Claim-level output is the whole point. "This answer scored 0.6" tells you nothing actionable; "these two claims were unsupported" tells you what to fix. Use an LLM judge for the entailment step where the language is free-form, but validate the judge against human labels periodically — an unvalidated judge drifts, and a drifting judge quietly corrupts every number downstream.
How do you build a golden set that catches real failures?
Mix real production queries with deliberately hard cases. Your set needs, at minimum: questions the corpus fully answers (the baseline), questions it partially answers (where over-claiming shows up), questions it doesn't answer at all (where abstention shows up), and questions where two sources conflict (where fabricated synthesis shows up). A set built only from questions the corpus answers well measures almost nothing.
Keep the set out of public CI logs and blog posts. A groundedness eval that leaks stops discriminating once models have seen it — see why AI agent evals go stale.
How do you know your groundedness eval actually works?
Run the candidate eval against agents whose quality you already know before you trust its verdicts on an agent you don't. A known-good agent (grounded, cites correctly, abstains appropriately) should score high; a known-broken one (loose citation discipline, occasional extrapolation) should score visibly lower; a known-sabotaged one (fabricates citations on purpose) should score near zero. If the eval can't separate those three, it isn't measuring groundedness — it's measuring something correlated with it, like answer length. See the RAG groundedness benchmark for this discriminating-power check on a real reference panel.
How do you gate it in CI?
Treat groundedness like a unit test on your retrieval pipeline. Any change to prompts, model version, chunking strategy, embedding model, or retrieval config triggers a run against the golden set; a regression past your threshold blocks the merge. Track groundedness and abstention rate as separate lines over time — a rise in groundedness paired with a collapse in abstention usually means the agent got more cautious about wording, not more honest.
Related
- How to test RAG agent abstention — the other half of the same problem.
- How to measure citation accuracy — the pointer-level metric that pairs with groundedness.
- RAG groundedness benchmark — how these evals score against known-good, broken, and sabotaged reference agents.
- General-knowledge RAG groundedness pack · Medical · Legal
- Capability packs — the full category.
FAQ
Groundedness measures whether every claim in an answer is supported by the retrieved source documents. An answer can be fluent, relevant, and still ungrounded if it asserts things the sources never said.
Decompose the answer into atomic claims, then verify each claim against the retrieved context and score the proportion that is supported. Claim-level scoring localises the failure; a single answer-level pass/fail hides which sentence fabricated.
Groundedness asks whether the answer is supported by the sources. Answer relevance asks whether it addresses the question. An answer can be perfectly grounded and useless, or highly relevant and fabricated — you need both metrics.

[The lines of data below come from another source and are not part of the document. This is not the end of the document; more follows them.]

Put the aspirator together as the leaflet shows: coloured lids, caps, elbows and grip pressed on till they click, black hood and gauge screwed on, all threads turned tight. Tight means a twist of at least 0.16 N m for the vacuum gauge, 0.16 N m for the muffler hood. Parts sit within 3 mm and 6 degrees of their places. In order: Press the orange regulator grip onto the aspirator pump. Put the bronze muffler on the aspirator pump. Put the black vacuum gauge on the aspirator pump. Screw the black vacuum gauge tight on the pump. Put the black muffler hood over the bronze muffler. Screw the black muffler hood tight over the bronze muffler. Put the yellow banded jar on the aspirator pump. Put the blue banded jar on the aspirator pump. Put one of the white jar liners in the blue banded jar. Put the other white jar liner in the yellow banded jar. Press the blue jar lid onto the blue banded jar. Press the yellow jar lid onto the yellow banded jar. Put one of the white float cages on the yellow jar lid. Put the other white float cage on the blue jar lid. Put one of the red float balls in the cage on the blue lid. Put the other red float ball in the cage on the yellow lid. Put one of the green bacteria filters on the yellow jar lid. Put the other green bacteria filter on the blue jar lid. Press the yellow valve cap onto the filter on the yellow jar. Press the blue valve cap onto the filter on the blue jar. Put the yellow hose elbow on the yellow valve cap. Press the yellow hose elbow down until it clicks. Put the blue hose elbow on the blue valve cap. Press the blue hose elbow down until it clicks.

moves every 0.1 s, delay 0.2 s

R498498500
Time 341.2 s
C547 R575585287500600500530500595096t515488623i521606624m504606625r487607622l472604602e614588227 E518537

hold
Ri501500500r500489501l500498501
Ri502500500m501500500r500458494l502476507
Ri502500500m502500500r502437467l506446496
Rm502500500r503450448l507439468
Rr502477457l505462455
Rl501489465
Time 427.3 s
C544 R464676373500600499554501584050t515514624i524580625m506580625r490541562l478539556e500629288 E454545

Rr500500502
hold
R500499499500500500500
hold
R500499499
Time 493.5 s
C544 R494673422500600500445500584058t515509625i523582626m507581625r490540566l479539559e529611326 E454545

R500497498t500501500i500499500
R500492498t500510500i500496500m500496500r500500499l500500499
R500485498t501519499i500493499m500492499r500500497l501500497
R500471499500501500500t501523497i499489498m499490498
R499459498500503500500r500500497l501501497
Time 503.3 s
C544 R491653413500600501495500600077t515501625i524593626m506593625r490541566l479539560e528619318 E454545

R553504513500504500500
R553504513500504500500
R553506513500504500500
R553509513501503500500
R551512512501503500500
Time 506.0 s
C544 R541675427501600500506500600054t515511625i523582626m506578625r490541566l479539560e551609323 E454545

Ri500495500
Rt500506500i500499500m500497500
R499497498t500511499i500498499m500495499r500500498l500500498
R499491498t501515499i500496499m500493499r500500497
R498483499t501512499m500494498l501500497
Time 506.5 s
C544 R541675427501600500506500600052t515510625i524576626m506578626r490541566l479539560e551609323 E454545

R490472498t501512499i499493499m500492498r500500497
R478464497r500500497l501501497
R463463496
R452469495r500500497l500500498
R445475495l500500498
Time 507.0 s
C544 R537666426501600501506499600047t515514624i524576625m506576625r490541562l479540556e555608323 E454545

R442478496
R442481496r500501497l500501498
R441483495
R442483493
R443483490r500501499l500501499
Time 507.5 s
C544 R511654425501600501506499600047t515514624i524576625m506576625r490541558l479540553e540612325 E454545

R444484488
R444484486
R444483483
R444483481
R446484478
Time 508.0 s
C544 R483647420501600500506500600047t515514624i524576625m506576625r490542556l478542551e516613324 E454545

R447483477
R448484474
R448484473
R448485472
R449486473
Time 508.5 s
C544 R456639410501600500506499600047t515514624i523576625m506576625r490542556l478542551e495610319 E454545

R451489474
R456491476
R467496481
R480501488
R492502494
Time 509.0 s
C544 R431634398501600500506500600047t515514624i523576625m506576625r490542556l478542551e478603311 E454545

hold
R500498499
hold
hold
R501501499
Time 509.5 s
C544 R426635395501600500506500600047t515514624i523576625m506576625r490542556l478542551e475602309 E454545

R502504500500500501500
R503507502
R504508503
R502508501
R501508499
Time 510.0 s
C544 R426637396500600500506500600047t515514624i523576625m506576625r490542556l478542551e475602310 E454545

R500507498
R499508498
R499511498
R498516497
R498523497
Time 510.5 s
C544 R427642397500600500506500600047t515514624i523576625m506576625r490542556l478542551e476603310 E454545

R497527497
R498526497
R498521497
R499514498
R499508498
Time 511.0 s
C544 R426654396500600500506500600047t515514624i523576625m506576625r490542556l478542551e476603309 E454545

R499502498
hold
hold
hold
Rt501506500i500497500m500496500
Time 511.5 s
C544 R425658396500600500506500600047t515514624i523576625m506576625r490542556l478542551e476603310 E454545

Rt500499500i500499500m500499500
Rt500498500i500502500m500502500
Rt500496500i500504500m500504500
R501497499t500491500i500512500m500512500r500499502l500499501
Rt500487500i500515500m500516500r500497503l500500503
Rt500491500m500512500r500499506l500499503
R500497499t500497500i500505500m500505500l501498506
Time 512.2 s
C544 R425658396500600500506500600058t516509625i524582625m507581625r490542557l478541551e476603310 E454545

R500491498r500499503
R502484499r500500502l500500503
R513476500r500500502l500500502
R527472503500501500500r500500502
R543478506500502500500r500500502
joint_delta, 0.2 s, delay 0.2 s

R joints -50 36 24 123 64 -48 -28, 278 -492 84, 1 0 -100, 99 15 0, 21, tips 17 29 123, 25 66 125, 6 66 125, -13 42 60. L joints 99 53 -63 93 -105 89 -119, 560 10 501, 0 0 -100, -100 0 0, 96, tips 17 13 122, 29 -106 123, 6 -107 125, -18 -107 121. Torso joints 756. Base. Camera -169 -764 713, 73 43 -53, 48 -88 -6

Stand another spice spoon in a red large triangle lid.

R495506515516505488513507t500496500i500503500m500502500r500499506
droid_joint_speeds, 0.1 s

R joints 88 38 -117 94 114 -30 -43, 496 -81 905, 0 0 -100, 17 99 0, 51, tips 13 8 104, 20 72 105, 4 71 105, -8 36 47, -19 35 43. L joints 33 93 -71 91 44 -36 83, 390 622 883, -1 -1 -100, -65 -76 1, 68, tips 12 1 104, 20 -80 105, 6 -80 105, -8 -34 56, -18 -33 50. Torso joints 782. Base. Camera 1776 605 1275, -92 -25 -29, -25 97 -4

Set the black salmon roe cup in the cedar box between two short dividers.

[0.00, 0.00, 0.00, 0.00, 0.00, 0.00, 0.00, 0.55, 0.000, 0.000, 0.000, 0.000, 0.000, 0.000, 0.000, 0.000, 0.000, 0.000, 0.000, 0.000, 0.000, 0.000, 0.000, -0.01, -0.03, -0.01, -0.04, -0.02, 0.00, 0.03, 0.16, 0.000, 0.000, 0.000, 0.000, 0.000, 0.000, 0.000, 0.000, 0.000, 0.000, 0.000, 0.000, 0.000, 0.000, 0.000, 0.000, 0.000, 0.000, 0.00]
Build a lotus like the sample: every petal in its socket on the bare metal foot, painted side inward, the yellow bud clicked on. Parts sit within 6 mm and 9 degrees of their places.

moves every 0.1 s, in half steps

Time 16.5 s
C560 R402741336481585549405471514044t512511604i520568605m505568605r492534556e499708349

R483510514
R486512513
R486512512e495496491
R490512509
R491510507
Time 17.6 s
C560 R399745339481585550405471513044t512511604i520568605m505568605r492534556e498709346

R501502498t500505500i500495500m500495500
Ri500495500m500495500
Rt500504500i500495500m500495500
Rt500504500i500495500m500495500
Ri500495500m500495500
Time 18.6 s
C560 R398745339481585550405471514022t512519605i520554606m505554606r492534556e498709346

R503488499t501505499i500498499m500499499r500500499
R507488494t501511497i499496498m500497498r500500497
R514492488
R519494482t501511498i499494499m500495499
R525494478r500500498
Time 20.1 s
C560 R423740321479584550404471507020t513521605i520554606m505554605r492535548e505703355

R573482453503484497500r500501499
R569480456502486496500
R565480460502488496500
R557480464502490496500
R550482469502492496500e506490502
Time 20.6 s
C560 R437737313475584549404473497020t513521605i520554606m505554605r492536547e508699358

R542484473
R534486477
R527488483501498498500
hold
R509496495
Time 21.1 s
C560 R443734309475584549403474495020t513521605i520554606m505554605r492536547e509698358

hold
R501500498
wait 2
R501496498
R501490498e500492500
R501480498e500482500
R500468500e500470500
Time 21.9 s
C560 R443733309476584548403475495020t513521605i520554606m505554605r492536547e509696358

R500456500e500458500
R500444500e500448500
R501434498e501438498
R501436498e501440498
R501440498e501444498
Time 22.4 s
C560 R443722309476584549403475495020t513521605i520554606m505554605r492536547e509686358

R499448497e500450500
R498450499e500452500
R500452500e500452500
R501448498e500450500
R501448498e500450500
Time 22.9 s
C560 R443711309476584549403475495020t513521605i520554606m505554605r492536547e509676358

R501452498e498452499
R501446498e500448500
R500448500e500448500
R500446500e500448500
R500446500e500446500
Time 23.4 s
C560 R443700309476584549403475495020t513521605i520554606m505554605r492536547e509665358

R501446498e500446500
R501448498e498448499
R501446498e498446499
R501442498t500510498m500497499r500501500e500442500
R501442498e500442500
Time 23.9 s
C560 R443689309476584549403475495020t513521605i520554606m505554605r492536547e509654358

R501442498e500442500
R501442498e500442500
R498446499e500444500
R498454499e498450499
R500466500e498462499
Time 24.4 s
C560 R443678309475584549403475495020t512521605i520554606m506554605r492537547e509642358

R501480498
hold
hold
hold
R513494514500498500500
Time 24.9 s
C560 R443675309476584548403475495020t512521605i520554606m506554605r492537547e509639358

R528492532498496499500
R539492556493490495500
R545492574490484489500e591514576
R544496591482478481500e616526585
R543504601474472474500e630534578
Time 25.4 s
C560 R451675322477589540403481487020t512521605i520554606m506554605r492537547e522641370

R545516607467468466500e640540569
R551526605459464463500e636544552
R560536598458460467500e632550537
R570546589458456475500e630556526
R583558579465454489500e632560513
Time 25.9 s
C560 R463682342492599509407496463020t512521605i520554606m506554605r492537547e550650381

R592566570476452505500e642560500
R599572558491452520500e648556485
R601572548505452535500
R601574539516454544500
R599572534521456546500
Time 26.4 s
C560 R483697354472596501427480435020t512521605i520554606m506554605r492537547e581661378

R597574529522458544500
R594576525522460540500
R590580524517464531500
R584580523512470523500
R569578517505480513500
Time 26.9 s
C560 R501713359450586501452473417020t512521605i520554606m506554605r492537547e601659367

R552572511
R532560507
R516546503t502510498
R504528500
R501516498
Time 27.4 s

Yes. In high-stakes domains, abstaining is the correct behaviour when retrieval returns nothing useful. Include no-evidence cases in your eval set and score abstention explicitly, or you reward confident guessing.
No, and separating them matters. If retrieval returned the wrong documents, the generator may be perfectly grounded in bad context. Measure retrieval quality and groundedness separately or you will fix the wrong component.
Yes. Gate every change to prompts, models, chunking, or retrieval config against a golden set, and block merges that regress past your threshold. Keep the case set private so it does not decay through public CI logs.